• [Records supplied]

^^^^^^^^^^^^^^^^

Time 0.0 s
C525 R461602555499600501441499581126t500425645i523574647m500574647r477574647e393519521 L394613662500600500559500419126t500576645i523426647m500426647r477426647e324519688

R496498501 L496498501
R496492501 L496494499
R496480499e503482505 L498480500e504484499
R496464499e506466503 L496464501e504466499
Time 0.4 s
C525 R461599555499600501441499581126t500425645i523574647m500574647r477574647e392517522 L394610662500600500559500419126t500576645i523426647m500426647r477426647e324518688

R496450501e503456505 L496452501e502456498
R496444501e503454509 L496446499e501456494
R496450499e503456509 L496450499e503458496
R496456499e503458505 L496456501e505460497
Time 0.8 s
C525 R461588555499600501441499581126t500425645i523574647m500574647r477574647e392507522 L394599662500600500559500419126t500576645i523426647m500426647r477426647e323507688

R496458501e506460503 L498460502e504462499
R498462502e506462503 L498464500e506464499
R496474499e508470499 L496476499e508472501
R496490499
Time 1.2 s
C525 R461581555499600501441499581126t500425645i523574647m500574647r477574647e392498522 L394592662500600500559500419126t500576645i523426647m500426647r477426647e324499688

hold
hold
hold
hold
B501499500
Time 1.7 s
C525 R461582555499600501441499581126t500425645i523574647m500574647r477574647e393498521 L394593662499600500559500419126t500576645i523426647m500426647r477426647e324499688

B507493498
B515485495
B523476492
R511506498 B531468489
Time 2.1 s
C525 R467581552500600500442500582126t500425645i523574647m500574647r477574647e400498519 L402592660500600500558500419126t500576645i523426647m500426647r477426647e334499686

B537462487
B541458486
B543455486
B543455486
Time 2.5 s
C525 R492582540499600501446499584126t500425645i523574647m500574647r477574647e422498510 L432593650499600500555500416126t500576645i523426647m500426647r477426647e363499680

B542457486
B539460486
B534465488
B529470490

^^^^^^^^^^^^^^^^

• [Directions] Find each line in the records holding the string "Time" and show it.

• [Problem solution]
Time 0.0 s
Time 0.4 s
Time 0.8 s
Time 1.2 s
Time 1.7 s
Time 2.1 s
Time 2.5 s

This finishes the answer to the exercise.